J’ose les  « mystères » au sens antique, de rituel religieux secret où ne sont admis que des initiés, et comme le culte de Dionysos prétendait initier à un secret, à une révélation pourquoi ne pas retrouver dans le travail de Bénédictin d’ Éric Bernardin et de Pierre Le Hong cette volonté d’initiation du commun des mortels aux « mystères » de 20 châteaux du Médoc. Comme je suis exilé en Corse, pour cause d’impertinence et d’envie de ne rien faire, j’ai même confié le soin à Éric Bernardin de se présenter. Merci ! Lisez, c’est passionnant. Normal c’est chez moi... 

06-2009-Pichon-Long-Baron-31.jpg

 

 Pichon Baron Éric Bernardin avec Jean René Matignon (directeur technique) 

 

 

Question n°1  Éric Bernardin vous tenez sur la Toile une chronique au titre évocateur : « à boire et à manger »  http://boiremanger.canalblog.com, vous êtes co-auteur avec Pierre Le Hong d’un livre du 3ième type sur les Crus Classés du Médoc qui va sortir dans une poignée de jour, et même si moi, qui suis le prototype du chroniqueur d’investigation, je sais que vous fûtes de 1995 à 2006 un homme de Biocoop dites-nous : d’où venez-vous, que faites-vous, vous allez où ? 

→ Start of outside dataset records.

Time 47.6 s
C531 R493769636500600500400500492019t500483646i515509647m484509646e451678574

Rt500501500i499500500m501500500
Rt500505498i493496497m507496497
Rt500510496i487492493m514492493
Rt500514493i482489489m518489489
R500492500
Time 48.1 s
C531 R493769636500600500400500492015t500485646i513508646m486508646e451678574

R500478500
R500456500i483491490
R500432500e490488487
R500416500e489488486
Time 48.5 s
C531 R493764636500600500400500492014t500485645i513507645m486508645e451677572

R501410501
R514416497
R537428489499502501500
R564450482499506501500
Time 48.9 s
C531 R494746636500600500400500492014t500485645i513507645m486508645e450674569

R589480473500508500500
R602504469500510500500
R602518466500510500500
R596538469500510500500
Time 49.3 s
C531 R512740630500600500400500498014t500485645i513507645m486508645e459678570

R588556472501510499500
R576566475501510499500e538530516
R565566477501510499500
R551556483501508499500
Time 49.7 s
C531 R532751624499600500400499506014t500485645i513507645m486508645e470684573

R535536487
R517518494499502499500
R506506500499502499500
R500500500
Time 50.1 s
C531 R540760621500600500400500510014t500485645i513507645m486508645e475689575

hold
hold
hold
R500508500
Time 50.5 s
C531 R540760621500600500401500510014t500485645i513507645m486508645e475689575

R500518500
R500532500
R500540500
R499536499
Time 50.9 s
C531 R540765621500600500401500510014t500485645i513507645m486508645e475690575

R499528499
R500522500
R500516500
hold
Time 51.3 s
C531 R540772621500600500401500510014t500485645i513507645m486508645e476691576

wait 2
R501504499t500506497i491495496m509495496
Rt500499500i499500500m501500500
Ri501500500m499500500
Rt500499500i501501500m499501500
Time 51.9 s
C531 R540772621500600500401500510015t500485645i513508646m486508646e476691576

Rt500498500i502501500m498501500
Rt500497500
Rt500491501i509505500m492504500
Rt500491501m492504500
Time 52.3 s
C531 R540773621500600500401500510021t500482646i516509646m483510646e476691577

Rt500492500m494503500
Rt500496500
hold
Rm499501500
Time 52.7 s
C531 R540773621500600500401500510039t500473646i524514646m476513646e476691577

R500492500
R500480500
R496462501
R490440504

Réponse d’Éric Bernardin : Depuis plus de 35 ans, je navigue entre le bio et le vin : j'ai commencé à manger bio lorsque j'avais 7 ans, et c'est au même âge que j'ai découvert le vin, en sirotant du bordeaux blanc avec ma copine de l'époque en regardant l'Île aux Enfants. A l'âge du whisky-coca, je me souviens avoir « dévalisé » la cave paternelle d'un ami et descendu en loucedé quelques crus médocains. Je rêvais d'être cuisinier à 14 ans, mais le métier n'était guère valorisé à l'époque (Master Chef et Cyrille Lignac n'existaient pas).

Du coup, j'ai fait des études de commerce et travaillé d'abord dans la banque, puis dans une Biocoop (en 1992, en fait). Le démon du vin m'a rattrapé en 1995 : j'ai préparé un BTA viticulture-œnologie tout en travaillant sur un domaine en biodynamie. Suite à l'obtention de celui-ci, j'ai travaillé 5 ans chez des vignerons, à la vigne comme au chai. Mais la vie de commerçant me manquait, d'où un come-back dans une supérette bio durant 5 nouvelles années. Depuis 2007, retour au vin : d'abord comme agent commercial, puis comme attaché commercial d'un célèbre domaine de Monbazillac. Hélas, la crise est passée par là, et l'aventure s'est arrêtée fin 2009. Depuis, je suis « pôliste » et je cherche du travail soit dans le vin, soit dans le bio  ... ou pourquoi pas dans le vin bio? 

En ce qui concerne le blog « A boire et à manger », je l'ai créé en septembre 2005, afin de partager mes meilleurs accords mets & vins. Mais c'est vite devenu un fourre-tout hédoniste où se mêlent joyeusement recettes de cuisines, compte-rendu de dégustation, reportages chez des vignerons ou dans des restaurants, voire même étude comparative des différentes versions disponibles des Variations Goldberg de Bach. 20-09-08-Poyferre-verdot-42.jpg

 

Poyferré Éric Bernardin avec Bruno Clénet (chef de culture)

 

Question n°2  Éric Bernardin revenons à votre livre : quelle est sa genèse, comment vous est venue l’idée, comment a mûri le concept ? Entraînez-nous dans les coulisses, faites-nous pénétrer dans votre petit jardin d’intérieur, si nous n’étions dans le Médoc j’oserais votre Clos... 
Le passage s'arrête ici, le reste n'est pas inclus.